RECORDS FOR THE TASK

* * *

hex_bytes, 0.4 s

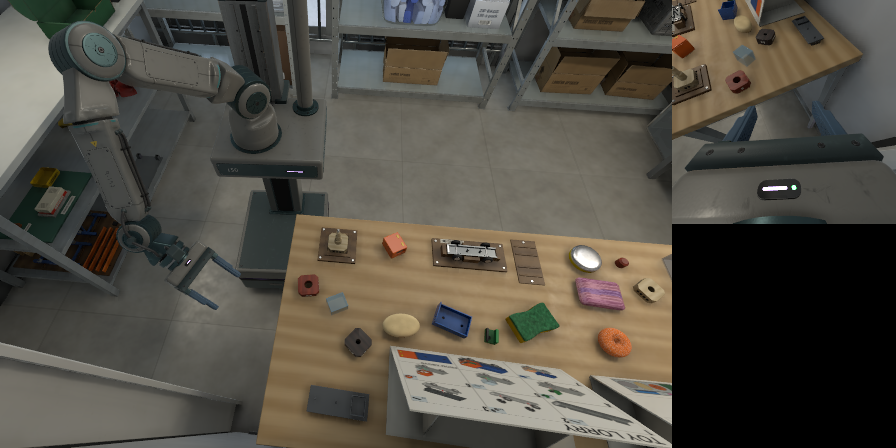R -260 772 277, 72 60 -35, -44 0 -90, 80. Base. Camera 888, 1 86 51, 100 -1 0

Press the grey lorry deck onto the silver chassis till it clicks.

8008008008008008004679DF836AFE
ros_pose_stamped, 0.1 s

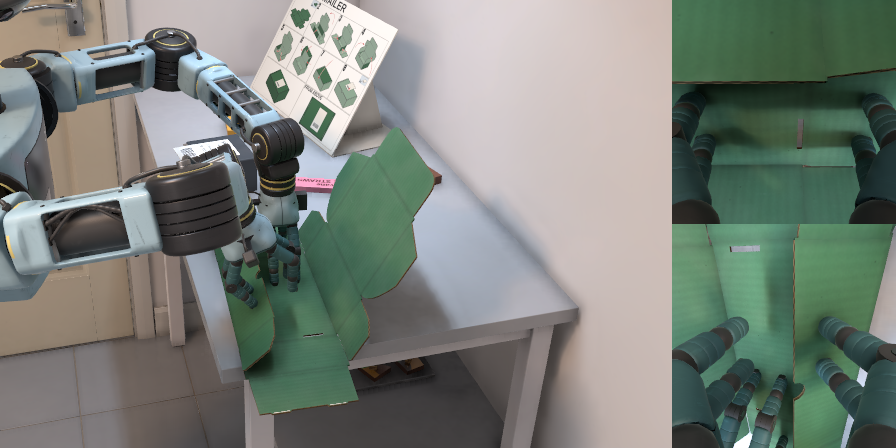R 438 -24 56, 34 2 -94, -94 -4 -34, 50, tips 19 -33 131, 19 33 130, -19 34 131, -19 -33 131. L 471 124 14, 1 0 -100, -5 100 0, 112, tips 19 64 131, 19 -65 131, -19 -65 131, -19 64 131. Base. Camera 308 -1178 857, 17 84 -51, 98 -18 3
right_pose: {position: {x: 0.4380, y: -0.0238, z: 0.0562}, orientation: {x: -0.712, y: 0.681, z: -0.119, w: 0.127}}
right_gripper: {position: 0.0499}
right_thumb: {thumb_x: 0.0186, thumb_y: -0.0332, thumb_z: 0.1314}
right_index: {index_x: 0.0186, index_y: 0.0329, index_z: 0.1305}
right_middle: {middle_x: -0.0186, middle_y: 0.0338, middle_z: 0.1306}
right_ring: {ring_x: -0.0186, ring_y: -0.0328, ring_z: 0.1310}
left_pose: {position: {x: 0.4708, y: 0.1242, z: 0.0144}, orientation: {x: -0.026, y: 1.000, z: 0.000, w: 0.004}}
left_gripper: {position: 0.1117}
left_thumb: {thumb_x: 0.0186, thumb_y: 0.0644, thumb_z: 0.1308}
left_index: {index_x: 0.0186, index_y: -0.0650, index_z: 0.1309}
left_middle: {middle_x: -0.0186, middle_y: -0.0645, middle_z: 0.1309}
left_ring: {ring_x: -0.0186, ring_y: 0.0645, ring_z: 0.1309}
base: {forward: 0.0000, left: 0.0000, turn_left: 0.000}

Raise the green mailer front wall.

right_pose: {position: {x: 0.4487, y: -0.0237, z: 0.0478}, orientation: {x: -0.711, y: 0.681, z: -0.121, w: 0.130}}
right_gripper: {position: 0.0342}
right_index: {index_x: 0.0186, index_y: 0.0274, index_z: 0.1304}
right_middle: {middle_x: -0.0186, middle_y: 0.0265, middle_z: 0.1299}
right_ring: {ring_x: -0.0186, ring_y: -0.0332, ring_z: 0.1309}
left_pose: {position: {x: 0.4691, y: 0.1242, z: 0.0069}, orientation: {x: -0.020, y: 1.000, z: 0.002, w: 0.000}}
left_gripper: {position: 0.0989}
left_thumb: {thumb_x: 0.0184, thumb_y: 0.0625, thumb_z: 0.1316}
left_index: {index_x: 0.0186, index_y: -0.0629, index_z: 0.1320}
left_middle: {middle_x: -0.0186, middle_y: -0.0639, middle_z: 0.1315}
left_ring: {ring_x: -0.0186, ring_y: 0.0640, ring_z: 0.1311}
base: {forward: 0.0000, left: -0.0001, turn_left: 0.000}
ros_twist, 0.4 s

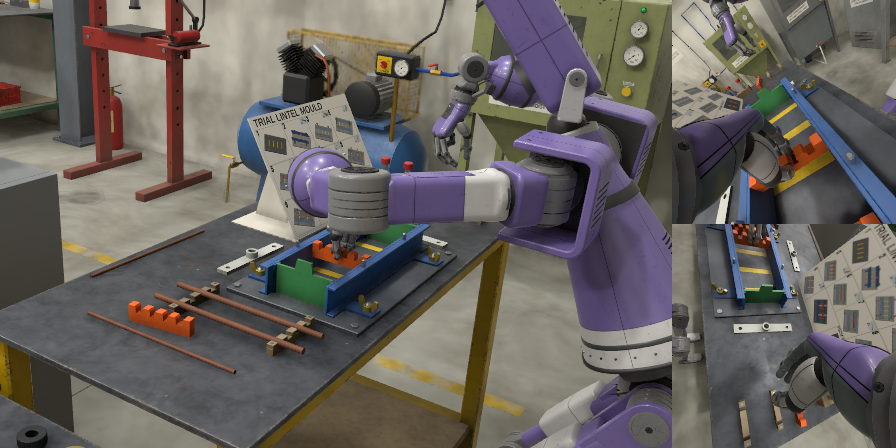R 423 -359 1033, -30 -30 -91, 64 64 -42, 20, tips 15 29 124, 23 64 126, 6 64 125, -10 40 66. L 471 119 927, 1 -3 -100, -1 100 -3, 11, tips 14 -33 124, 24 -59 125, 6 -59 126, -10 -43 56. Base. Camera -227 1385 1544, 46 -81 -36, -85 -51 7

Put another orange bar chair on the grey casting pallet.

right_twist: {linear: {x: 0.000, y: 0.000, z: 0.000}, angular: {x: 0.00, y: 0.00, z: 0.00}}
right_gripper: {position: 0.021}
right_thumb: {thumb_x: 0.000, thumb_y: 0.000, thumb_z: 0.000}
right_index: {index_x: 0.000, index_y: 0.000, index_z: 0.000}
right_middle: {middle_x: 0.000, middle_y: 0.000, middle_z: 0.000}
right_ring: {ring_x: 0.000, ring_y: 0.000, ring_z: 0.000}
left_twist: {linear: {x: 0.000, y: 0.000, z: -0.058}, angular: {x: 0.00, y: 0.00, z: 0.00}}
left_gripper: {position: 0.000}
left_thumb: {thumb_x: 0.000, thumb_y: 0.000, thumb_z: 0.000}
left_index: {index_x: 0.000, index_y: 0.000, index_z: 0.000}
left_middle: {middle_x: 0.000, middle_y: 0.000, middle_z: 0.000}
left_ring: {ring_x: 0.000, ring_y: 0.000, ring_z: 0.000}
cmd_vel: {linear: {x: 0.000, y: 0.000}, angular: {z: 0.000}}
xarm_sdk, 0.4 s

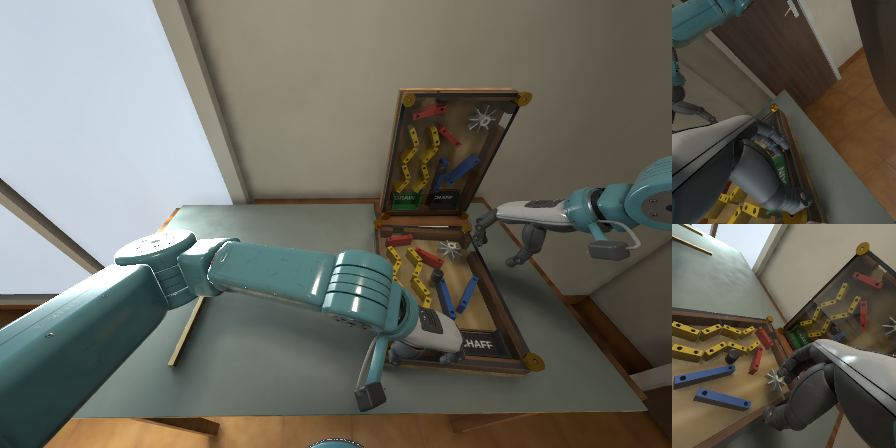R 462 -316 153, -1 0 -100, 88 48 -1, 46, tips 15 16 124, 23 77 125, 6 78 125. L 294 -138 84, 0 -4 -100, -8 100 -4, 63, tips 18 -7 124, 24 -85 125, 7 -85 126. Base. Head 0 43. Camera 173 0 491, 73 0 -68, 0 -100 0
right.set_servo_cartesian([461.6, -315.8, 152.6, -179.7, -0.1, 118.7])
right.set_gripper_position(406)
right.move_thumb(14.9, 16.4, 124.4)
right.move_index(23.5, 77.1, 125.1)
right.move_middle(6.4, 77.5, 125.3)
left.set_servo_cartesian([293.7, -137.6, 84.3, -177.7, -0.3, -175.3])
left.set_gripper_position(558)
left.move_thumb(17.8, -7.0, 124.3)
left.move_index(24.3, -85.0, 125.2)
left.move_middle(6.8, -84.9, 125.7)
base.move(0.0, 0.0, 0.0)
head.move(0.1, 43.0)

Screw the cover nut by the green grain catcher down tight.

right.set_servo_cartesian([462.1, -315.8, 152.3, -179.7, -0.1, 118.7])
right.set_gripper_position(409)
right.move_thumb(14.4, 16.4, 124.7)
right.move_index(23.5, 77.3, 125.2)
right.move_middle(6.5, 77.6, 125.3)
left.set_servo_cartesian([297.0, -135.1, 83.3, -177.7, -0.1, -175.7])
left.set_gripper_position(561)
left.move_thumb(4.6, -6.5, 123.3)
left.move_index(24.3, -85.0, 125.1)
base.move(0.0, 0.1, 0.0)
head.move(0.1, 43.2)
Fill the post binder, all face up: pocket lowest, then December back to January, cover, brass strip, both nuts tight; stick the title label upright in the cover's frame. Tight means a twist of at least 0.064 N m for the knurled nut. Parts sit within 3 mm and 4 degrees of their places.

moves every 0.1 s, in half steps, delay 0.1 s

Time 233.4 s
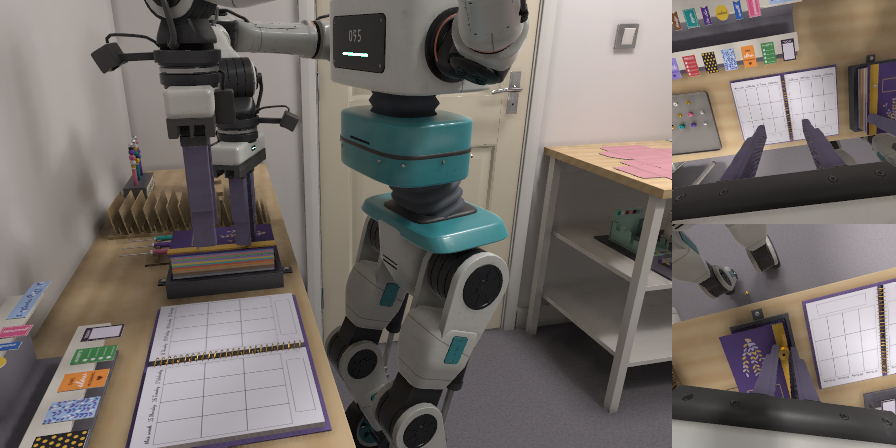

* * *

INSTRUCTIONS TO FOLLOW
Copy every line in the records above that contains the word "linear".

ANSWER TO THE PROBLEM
right_twist: {linear: {x: 0.000, y: 0.000, z: 0.000}, angular: {x: 0.00, y: 0.00, z: 0.00}}
left_twist: {linear: {x: 0.000, y: 0.000, z: -0.058}, angular: {x: 0.00, y: 0.00, z: 0.00}}
cmd_vel: {linear: {x: 0.000, y: 0.000}, angular: {z: 0.000}}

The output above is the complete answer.